Monday, January 5, 2009

You should let me love you....

I love the song by Mario, You Should Let Me Love You. Though the center of the song expresses his desire to untimely love that woman who needs to be rescued from her ill love choice, when I listen to at this moment--it's playing right now on my playlist--I hear so much more. When is the last time I really loved myself? Followed my own desired to be fulfilled? Looked to purge and seek self-healing? Maybe it's the new year. Maybe it's the stress from the job. Maybe it's just my own soul yearning to be heard throughout all the madness surrounding me. I say I am at peace at this moment in my life. Though I may not be in the best position in my life, I refuse to stress myself with should've, could've, would've--I can alter nothing with stress! But maybe I do need to tighten the reigns a bit and truly take care of me.

By no means am I considering being selfish--far from. Society tells us when we choose to focus inward we narrow our view of the big picture--not true. If I am just a mess myself who can I help?? Granted I will never be in a position of perfection, I can still choose to be my best. And as I move further into that process I can then move to help others.

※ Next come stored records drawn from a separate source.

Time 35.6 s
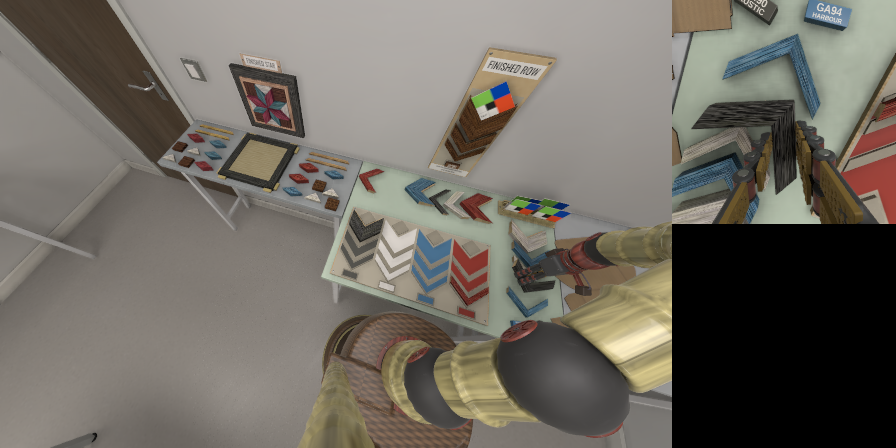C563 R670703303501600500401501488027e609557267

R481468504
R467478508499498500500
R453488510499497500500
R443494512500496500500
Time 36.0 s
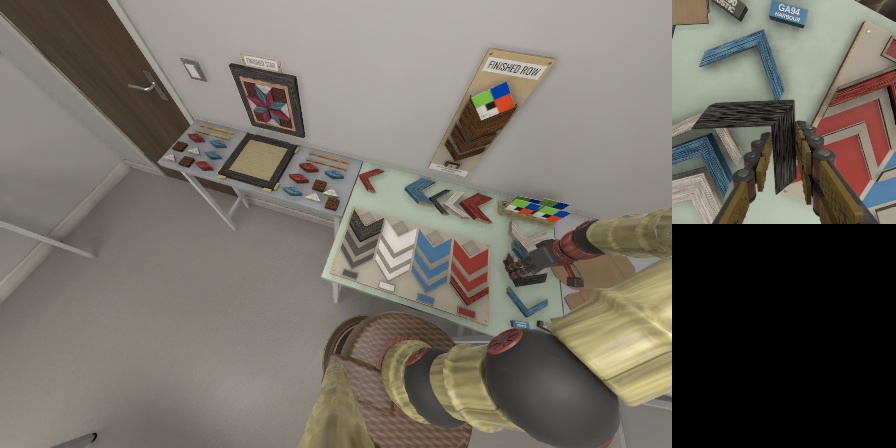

My complexity has be wanting to be in multiple places at one time, which is an impossible feat. So I must choose to lay aside the weight of others and carry my own cross for the moment. It cannot be buried any longer; for I keep making treks back to it and over looking it. I must face it head on now, and love it in its totality for it is all of me.

So I gotta love me. Such a complex task, but thank God I have been equipped to handle it and I don't have to do it alone!

Welcome to 2009!

Remember it only takes one to start a revolution....

P.S. Yes 20 days are up! And he did not leave for California....that's a discussion for another post!